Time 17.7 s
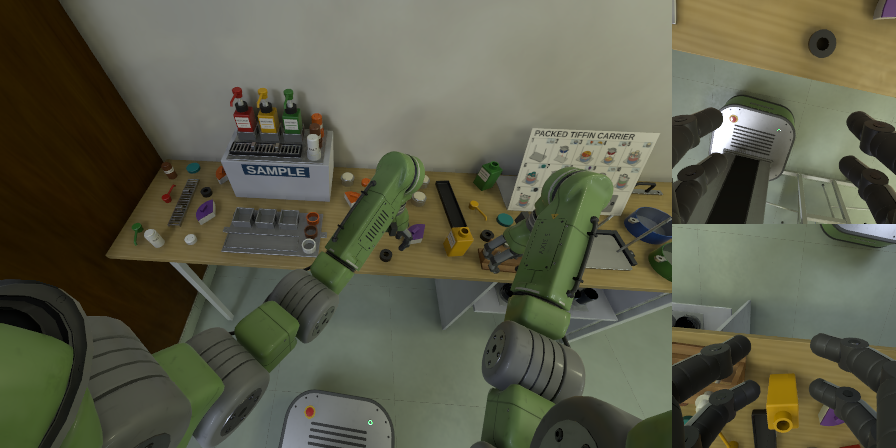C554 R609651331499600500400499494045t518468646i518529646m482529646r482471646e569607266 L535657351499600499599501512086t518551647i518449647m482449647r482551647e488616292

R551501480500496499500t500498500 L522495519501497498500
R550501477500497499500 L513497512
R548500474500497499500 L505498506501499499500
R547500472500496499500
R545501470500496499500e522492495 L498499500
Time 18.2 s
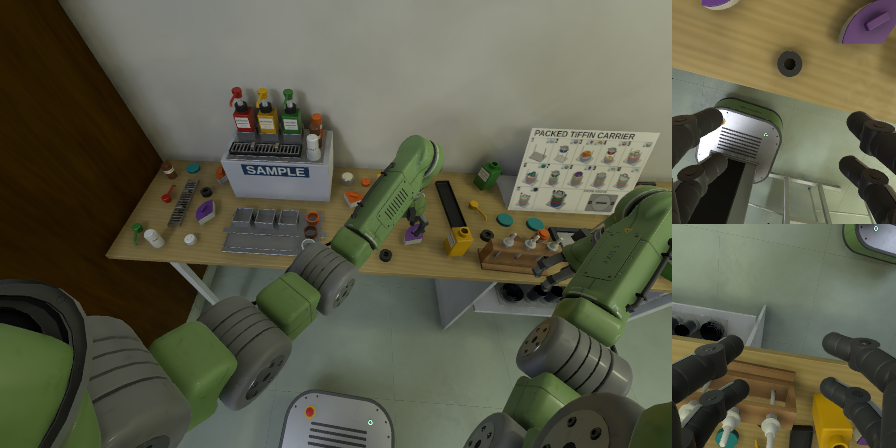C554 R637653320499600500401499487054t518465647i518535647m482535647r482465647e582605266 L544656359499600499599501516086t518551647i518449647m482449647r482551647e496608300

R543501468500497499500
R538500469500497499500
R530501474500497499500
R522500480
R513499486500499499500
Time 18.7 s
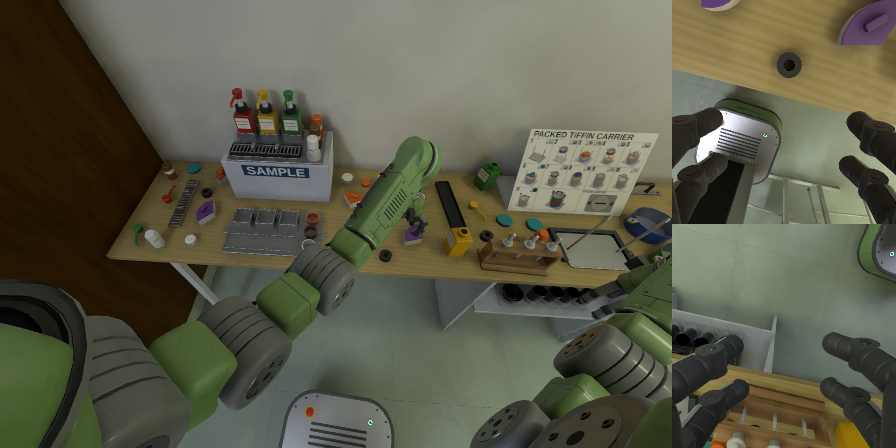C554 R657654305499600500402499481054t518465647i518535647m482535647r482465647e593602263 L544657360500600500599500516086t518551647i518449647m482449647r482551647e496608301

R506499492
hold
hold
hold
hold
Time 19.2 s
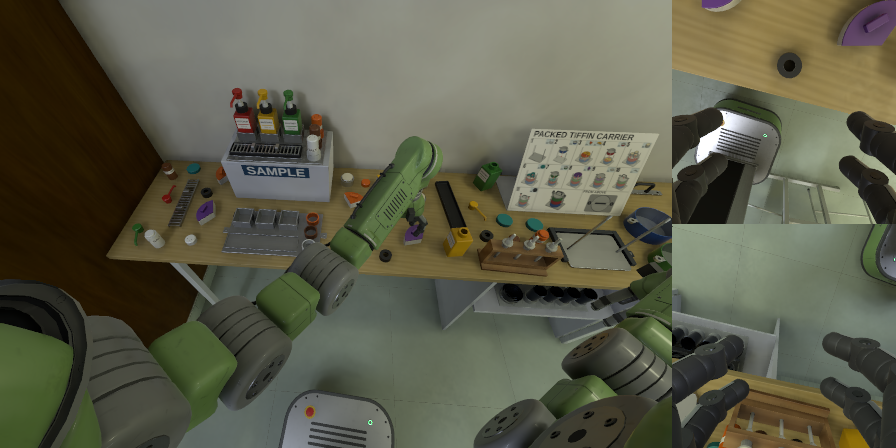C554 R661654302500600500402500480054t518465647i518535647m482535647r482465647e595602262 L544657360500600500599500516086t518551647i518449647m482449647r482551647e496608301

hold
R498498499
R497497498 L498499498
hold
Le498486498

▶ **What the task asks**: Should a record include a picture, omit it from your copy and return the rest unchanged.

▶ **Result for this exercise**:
Time 17.7 s
C554 R609651331499600500400499494045t518468646i518529646m482529646r482471646e569607266 L535657351499600499599501512086t518551647i518449647m482449647r482551647e488616292

R551501480500496499500t500498500 L522495519501497498500
R550501477500497499500 L513497512
R548500474500497499500 L505498506501499499500
R547500472500496499500
R545501470500496499500e522492495 L498499500
Time 18.2 s
C554 R637653320499600500401499487054t518465647i518535647m482535647r482465647e582605266 L544656359499600499599501516086t518551647i518449647m482449647r482551647e496608300

R543501468500497499500
R538500469500497499500
R530501474500497499500
R522500480
R513499486500499499500
Time 18.7 s
C554 R657654305499600500402499481054t518465647i518535647m482535647r482465647e593602263 L544657360500600500599500516086t518551647i518449647m482449647r482551647e496608301

R506499492
hold
hold
hold
hold
Time 19.2 s
C554 R661654302500600500402500480054t518465647i518535647m482535647r482465647e595602262 L544657360500600500599500516086t518551647i518449647m482449647r482551647e496608301

hold
R498498499
R497497498 L498499498
hold
Le498486498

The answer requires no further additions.